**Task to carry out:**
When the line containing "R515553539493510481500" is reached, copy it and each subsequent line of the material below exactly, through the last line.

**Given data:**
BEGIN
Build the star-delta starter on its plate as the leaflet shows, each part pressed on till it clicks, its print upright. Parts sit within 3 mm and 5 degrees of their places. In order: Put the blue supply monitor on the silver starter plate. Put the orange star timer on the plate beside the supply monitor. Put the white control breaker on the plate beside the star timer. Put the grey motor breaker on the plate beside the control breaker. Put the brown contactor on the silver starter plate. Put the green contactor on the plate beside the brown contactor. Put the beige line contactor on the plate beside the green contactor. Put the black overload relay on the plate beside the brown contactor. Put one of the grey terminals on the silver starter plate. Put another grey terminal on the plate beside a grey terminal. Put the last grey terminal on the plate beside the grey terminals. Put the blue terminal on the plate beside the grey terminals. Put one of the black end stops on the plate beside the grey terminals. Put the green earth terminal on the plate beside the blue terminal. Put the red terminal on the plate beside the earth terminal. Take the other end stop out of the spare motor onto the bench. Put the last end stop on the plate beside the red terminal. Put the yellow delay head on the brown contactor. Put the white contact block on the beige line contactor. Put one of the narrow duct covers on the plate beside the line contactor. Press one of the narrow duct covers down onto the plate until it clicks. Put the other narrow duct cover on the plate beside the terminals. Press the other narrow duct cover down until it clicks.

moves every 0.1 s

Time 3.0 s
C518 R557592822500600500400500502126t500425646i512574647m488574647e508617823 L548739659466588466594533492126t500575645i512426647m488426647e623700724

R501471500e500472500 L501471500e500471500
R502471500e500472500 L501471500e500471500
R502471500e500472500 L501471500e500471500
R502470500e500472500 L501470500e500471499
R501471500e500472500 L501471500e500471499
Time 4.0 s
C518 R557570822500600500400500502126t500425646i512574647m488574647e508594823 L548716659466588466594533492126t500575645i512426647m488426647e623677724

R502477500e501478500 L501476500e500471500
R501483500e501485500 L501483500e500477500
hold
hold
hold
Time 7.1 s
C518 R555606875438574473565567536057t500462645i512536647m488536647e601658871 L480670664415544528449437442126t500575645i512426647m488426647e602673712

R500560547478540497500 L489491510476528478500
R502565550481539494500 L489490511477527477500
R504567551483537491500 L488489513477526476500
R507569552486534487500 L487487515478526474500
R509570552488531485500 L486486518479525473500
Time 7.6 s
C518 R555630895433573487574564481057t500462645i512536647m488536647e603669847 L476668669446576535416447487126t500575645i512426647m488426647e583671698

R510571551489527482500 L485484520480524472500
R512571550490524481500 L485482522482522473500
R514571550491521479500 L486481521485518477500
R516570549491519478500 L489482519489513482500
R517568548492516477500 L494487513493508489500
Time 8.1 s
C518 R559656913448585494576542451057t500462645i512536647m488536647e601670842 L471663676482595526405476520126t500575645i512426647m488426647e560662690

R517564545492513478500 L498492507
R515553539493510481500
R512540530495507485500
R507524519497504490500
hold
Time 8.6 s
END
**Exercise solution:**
R515553539493510481500
R512540530495507485500
R507524519497504490500
hold
Time 8.6 s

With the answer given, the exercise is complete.